Project: FIN-CLARIAH
Grant agreement: Academy of Finland no. 345610
Start date: 01-01-2022
Duration: 24 months
WP 2.3: Report on Aligning and retrieving
Date of reporting: 13-11-2023
Report author: Jack Rueter, Erik Axelson (University of Helsinki)
Contributors: Aleksei Ivanov (University of Tartu), Niko Partanen (University of Helsinki)
Deliverable location: Christmas Gospel text-to-speech in four Uralic languages
The «Christmas Gospel text-to-speech in four Uralic languages» (shortname: xmas-gospel-tts) is a collection of .txt, .wav and .vrt files with a variety of alignments used in Korp searches. The collection is intended as a demo for showing how to donate and implement in parallel multi-lingual spoken materials to the Language Bank of Finland.
A model for Massively Multilingual Speech (MMS, CC-BY-NC 4.0) has recently been developed at Facebook (Meta), with language support for hundreds of languages whose automatic speech recognition (ASR), text to speech (TTS) and language identification (LID) coverage is documented here.
The documentation at Meta includes 16 of approximately 32 Uralic languages or language forms spoken today. We chose three languages, Komi-Zyrian (kpv), Karelian (krl) and Erzya (myv), of the eight Uralic languages with coverage for the three categories of ASR, TTS and LID, and then we selected one additional language, Olonets-Karelian (olo, aka Livvi), one of the 16 languages lacking coverage for any of the three categories. Our choice of a fourth language was motivated by the fact that Karelian and Olonets-Karelian share much the same character-to-sound correlation and that the latter might actually be the source of digital information under the umbrella term Karelian.

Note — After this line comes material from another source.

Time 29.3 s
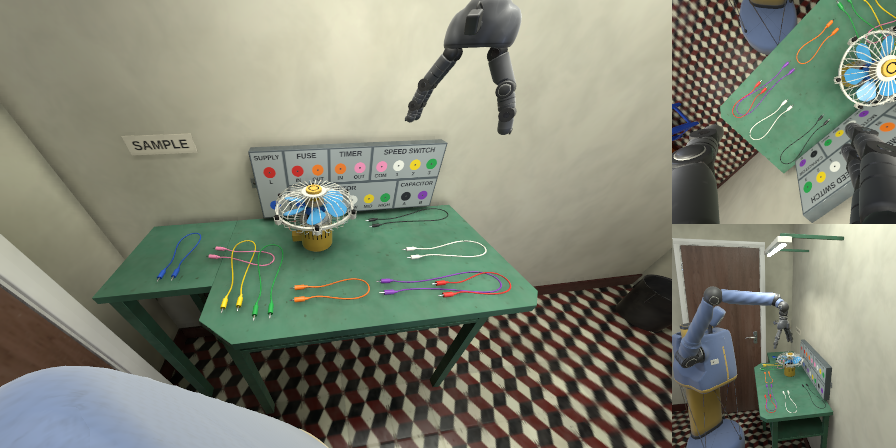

The .txt files represent a segment of an existing parallel corpus, Parallel Biblical Verses for Uralic Studies (PaBiVUS), which is described in Metashare with a CC-BY-NC license. The segment or mini parallel corpus here is the Christmas Gospel (Luke 2:1–20), which is well known in Finland.

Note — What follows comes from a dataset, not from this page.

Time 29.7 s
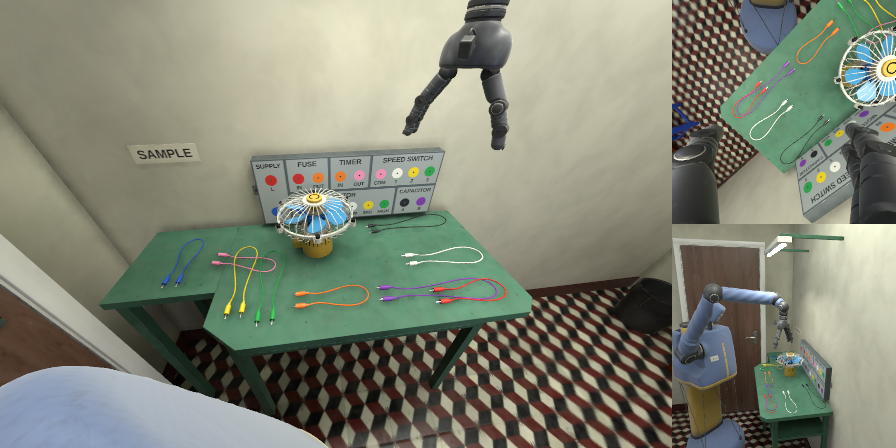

The .wav files have been produced as a text-to-speech exercise with a Python script by Aleksei Ivanov, Niko Partanen and Jack Rueter, utilizing the model for MMS built at Facebook (see above).
The .vrt files contain morpho-syntactically annotated versions of the Christmas Gospel texts, which have been subsequently inspected and manually corrected. The annotation used analysers built with Helsinki Finite-State Technologies (HFST) under continual development at Saami Language Technology (GiellaLT), based at the Norwegian Arctic University, in Tromsø: (Erzya; Komi-Zyrian; Karelian; Olonets-Karelian); Constraint Grammar (CG) methods as documented at the University of Southern Denmark, and a Universal Dependencies tool, Annotatrix.
The demo provides two facets of searchability on the Korp server. First, there is parallel corpus searchability, as found in the PaBiVUS corpus, i.e., there are links between .vrt coded verses of the Christmas Gospel with automatically annotated and subsequently manually corrected dependencies. Second, the text content of each verse is linked with the sound file (.wav), which allows for a sentence-to-utterance alignment as found, for example, in the Finnish Parliament materials, where timestamps would be the equivalents of our verse identifiers.